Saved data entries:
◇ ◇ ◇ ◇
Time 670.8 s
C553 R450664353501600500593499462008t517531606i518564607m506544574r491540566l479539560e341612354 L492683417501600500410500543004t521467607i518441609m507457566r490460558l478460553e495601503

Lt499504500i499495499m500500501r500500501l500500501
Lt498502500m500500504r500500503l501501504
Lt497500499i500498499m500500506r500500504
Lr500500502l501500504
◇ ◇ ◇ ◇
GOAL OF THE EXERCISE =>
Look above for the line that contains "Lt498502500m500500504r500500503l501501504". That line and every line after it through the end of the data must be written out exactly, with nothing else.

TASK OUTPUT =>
Lt498502500m500500504r500500503l501501504
Lt497500499i500498499m500500506r500500504
Lr500500502l501500504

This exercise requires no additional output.